En efecto. Nos dice con cierta tristeza, que las intransigencias en la guerra española de los comunistas, fue la que provocó la caída del gobierno de Largo Caballero - en mayo de 1937. Y que a raíz de esto también aceleraron los disturbios de Barcelona y de la abortada ofensiva de Extremadura.
Después de un silencio profundo y con cierto recelo a las cortas explicaciones del conflicto entre las principales ideologías que luchaban por la República. Ante estas explicaciones del abuelo mi amigo Carlos le pide al abuelo explicaciones más profundas al respecto. A lo que él y sin titubeos, pero con el rostro rígido nos dice que España fue el único país donde los “Ácratas” se convirtieron en un poder político, a la vez que negaban toda forma de poder y para él fue esta contradicción una de las causas por las que también la guerra se perdió.
« ¿Pero abuelo usted es anarquista?».
– Si es verdad, pero yo por mis responsabilidades no políticas ni militares sino económicas, veo las cosas de diferente manera. – Ósea como dirían algunos. –Yo vi los toros desde la barrera.
– La verdad es que si la vida es complicada la política lo es más, y creo que os será muy difícil comprender, sobre todo a vosotros, golpeados por la propaganda fascista. Pero no obtente y ante vuestra insistencia lo intentaré.
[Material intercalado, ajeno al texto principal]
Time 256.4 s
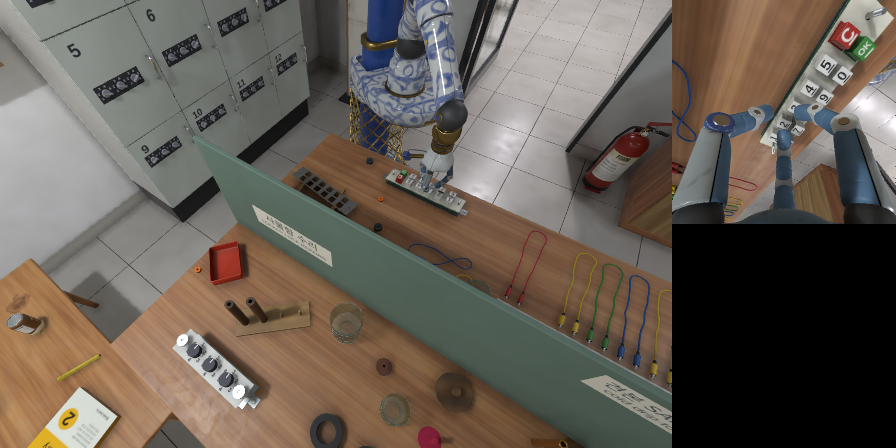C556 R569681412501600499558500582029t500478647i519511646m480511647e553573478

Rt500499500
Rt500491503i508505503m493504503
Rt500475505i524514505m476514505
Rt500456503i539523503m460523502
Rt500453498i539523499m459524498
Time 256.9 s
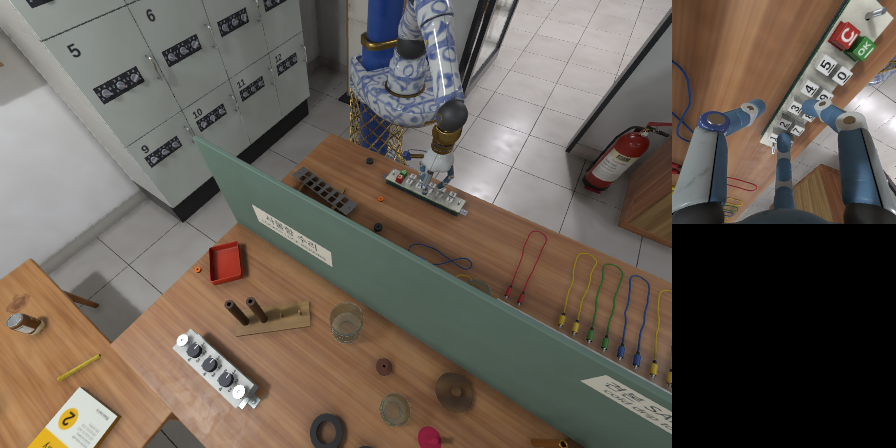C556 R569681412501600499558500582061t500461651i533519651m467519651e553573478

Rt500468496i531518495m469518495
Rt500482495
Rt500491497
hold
Para empezar os diré que somos un país contradictorio. –Donde nunca cabe descartar la verdad más opuesta a la apariencia más notable. – Vivimos de espaldas a Europa y la historia europea anticipase siempre a la nuestra. – Somos un país peninsular. –En una palabra, tenemos, sin serlo las trazas de una isla y en esta isla supuesta que se halla unida al continente al tiempo también está separada del mismo, por razones diversas al convivir o malvivir hechos totalmente diferentes.
Por todo esto en lo que se refiere a lo político, en nuestro país el anarquismo y marxismo son, contradictorios e irreconciliables. Bakunin funda todas sus premisas ideológicas en una certeza y a su vez incontrovertible. Pues mientras para los ácratas, el hombre debe ser libre precisamente por ser bueno, el estado lo corrompe y una sociedad a imagen de su libertad personal lo eximiría de todo vasallaje. Por lo contrario la concesión marxista desconfía de las flaquezas humanas individuales y hace una reverencia a las masas.
– Sí, el problema de la España republicana, debería haber sido el ganar la guerra y unir circunstancialmente las partes políticas diversas. Pero la verdad es que no consiguió identificar jamás los medios propuestos para sus logros. Sus sacrificios fueron tan inciertos como su ineptitud para convivir con sus semejantes ideológicos y a este cambio necesario había que sumar la intolerancia hacia un prójimo que era otro español. En este sentido, al menos, el drama de la República es una tragedia española y, ante todo, lo es de todos nosotros.